The 10th Chess Olympiad (10. Shakkiolympialaiset; Den 10:e Schackolympiad), organized by the FIDE and comprising a team tournament, took place between August 9 and August 31, 1952, in Helsinki, Finland.

The Olympiad was especially notable for the debut of the Soviet team, who won their first gold medals and went on to completely dominate the Olympiads for the next four decades.

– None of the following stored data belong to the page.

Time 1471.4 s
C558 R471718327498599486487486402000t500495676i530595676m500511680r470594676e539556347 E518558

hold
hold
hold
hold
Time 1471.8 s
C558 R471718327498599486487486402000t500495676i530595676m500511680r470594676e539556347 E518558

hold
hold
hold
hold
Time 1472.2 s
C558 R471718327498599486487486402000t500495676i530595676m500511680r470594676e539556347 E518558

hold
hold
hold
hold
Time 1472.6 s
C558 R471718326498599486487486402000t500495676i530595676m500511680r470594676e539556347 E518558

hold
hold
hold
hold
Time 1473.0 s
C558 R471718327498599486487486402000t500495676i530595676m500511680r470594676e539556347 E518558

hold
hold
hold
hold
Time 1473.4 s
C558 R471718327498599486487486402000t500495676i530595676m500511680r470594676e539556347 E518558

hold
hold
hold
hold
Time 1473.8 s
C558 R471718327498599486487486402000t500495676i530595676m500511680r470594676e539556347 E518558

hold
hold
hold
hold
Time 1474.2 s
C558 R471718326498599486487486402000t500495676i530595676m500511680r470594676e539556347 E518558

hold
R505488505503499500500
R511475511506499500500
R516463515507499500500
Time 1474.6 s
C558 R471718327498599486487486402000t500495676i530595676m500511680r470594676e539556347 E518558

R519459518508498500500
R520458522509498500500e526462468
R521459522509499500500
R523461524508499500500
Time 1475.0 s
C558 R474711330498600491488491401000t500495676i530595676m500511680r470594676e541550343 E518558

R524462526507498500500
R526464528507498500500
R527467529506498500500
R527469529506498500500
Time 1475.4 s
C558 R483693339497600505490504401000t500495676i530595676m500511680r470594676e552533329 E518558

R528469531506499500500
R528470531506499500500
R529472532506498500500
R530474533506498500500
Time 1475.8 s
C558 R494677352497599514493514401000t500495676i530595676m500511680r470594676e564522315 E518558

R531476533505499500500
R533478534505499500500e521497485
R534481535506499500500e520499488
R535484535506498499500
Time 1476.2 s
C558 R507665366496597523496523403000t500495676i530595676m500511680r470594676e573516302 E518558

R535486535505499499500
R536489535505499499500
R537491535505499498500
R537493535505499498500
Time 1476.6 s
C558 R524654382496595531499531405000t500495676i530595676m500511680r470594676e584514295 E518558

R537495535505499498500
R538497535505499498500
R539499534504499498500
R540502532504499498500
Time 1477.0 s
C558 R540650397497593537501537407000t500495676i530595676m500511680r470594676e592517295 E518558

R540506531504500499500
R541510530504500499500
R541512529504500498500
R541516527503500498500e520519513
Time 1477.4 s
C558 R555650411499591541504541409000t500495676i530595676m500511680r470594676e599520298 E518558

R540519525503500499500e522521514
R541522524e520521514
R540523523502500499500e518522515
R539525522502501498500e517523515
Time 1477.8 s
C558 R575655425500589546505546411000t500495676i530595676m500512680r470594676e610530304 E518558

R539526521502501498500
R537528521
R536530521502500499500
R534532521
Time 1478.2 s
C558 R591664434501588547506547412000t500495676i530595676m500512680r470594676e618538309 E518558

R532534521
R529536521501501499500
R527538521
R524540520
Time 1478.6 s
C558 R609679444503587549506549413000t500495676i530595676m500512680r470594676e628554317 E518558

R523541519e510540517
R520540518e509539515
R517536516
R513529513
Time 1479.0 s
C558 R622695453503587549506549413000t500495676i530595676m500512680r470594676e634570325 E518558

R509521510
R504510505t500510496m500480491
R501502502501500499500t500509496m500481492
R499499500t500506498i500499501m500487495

After the tournament, it was generally agreed that the small preliminary and final groups of only 8–9 teams left too much open to chance, since a single blunder would have an impact too big on the final standings. Consequently, FIDE decided that in the future, no final should have less than 12 participants.

==Results==

===Preliminaries===

Twenty-five teams entered the competition and were divided into three preliminary groups of eight or nine teams. The top three from each group advanced to Final A, the teams placed fourth-sixth to Final B, and the rest to Final C. All groups and finals were played as round-robin tournaments.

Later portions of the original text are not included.